Люди Запада двигались на Восток для того, чтобы убивать друг друга. И по закону совпадения причин подделались сами собою и совпали с этим событием тысячи мелких причин для этого движения и для войны: укоры за несоблюдение континентальной системы, и герцог Ольденбургский, и движение войск в Пруссию, предпринятое (как казалось Наполеону) для того только, чтобы достигнуть вооруженного мира, и любовь и привычка французского императора к войне, совпавшая с расположением его народа, увлечение грандиозностью приготовлений, и расходы по приготовлению, и потребность приобретения таких выгод, которые бы окупили эти расходы, и одурманившие почести в Дрездене, и дипломатические переговоры, которые, по взгляду современников, были ведены с искренним желанием достижения мира и которые только уязвляли самолюбие той и другой стороны, и миллионы миллионов других причин, подделавшихся под имеющее совершиться событие, совпавших с ним.
Когда созрело яблоко и падает, – отчего оно падает? Оттого ли, что тяготеет к земле, оттого ли, что засыхает стержень, оттого ли, что сушится солнцем, что тяжелеет, что ветер трясет его, оттого ли, что стоящему внизу мальчику хочется съесть его?

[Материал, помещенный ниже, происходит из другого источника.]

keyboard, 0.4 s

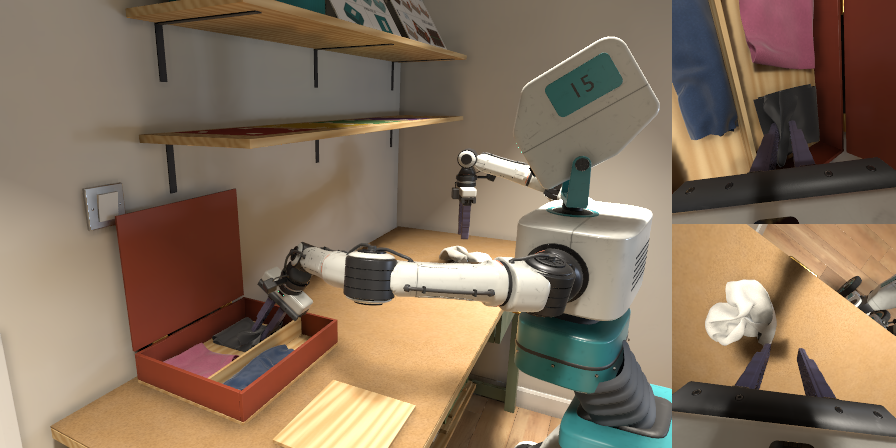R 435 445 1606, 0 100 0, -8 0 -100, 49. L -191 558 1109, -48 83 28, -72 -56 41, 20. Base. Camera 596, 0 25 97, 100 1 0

Ничто не причина. Все это только совпадение тех условий, при которых совершается всякое жизненное, органическое, стихийное событие. И тот ботаник, который найдет, что яблоко падает оттого, что клетчатка разлагается и тому подобное, будет так же прав, и так же не прав, как и тот ребенок, стоящий внизу, который скажет, что яблоко упало оттого, что ему хотелось съесть его и что он молился об этом. Так же прав и не прав будет тот, кто скажет, что Наполеон пошел в Москву потому, что он захотел этого, и оттого погиб, что Александр захотел его погибели: как прав и не прав будет тот, кто скажет, что завалившаяся в миллион пудов подкопанная гора упала оттого, что последний работник ударил под нее последний раз киркою. В исторических событиях так называемые великие люди суть ярлыки, дающие наименований событию, которые, так же как ярлыки, менее всего имеют связи с самым событием.
Каждое действие их, кажущееся им произвольным для самих себя, в историческом смысле непроизвольно, а находится в связи со всем ходом истории и определено предвечно.


29 го мая Наполеон выехал из Дрездена, где он пробыл три недели, окруженный двором, составленным из принцев, герцогов, королей и даже одного императора. Наполеон перед отъездом обласкал принцев, королей и императора, которые того заслуживали, побранил королей и принцев, которыми он был не вполне доволен, одарил своими собственными, то есть взятыми у других королей, жемчугами и бриллиантами императрицу австрийскую и, нежно обняв императрицу Марию Луизу, как говорит его историк, оставил ее огорченною разлукой, которую она – эта Мария Луиза, считавшаяся его супругой, несмотря на то, что в Париже оставалась другая супруга, – казалось, не в силах была перенести. Несмотря на то, что дипломаты еще твердо верили в возможность мира и усердно работали с этой целью, несмотря на то, что император Наполеон сам писал письмо императору Александру, называя его Monsieur mon frere [Государь брат мой] и искренно уверяя, что он не желает войны и что всегда будет любить и уважать его, – он ехал к армии и отдавал на каждой станции новые приказания, имевшие целью торопить движение армии от запада к востоку. Он ехал в дорожной карете, запряженной шестериком, окруженный пажами, адъютантами и конвоем, по тракту на Позен, Торн, Данциг и Кенигсберг. В каждом из этих городов тысячи людей с трепетом и восторгом встречали его.